The making of Duelity: A Global Game Jam project



What is the Global Game Jam?

The Global Game Jam is a worldwide yearly game creation event that takes place every January.  Similar to that of a hack-a-thon but with a focus on the development of video games.  Many different game jams happen all over the world constantly and are hosted by many different groups.  Most are done online.  The Global Game Jam, however, sets itself apart by being one of the only worldwide game jams.  Teams normally participate across the globe in person at various venues, all working with the same deadline and parameters.  However, due to the Covid Crisis that had been plaguing the world ever since 2020, the Global Game Jam had switched to online only.  Even with it just being online it was still a massive event worth attending.  I wanted to attend.  I wanted to make a game.

Getting the Team Together

Before I could make a game I needed a team.  It started when I stumbled across Kendrick posting that he was participating this year through his school, APU (Azusa Pacific University).  So I reached out to him.  I wanted to see if I could join that site and if he wanted to work together.  Kendrick was a music major going for a master's in music composition, and he was also an officer of the VGDC (Video Game Design Club), just like me.  We had even worked together on a former game jam.  So even though we weren’t close, we knew each other.  He let me join the APU site and agreed to work together.  

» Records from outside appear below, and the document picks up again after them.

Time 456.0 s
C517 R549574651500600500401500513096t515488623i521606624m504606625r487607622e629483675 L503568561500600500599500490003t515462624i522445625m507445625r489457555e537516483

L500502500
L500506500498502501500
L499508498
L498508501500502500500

Now that I was committed I started blasting out messages, reaching out to old contacts trying to get a few more people together.  Yasmine was the next to join.  She’s an amazing artist who is trying to go into 3D modeling and animation.  The two of us had tried to work on a game last fall semester, but sadly, that game fell through.  Still, we were on good terms and I was happy I got a chance to work with her again.  That was one artist on the team.

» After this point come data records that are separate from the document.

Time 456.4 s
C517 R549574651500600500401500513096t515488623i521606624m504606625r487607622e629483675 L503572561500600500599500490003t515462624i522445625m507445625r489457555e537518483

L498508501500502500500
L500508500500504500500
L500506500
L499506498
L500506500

Next up was someone who I hadn’t worked with before.  AJ.  A voice actor who somehow found the VGDC discord server and just joined recently.  I reached out on a whim just to see what he was like.  We hit it off.  Turns out he had done professional VO work, on commercials to be precise.  He was now back in school to go through the theater program, but he wanted to get into voice acting for games.  I invited him to my global game jam team.  I didn’t have a plan for a voice actor at the time, but he seemed friendly and I was certain we could find something.  Rounding out the team was two more people.  Eric, a level designer that Kendrick brought on, and Jules, an artist I had worked with before.  One composer (Kendrick), two artists (Yasmin, and Jules), one voice actor (AJ), one level designer (Eric), and one programmer (Me).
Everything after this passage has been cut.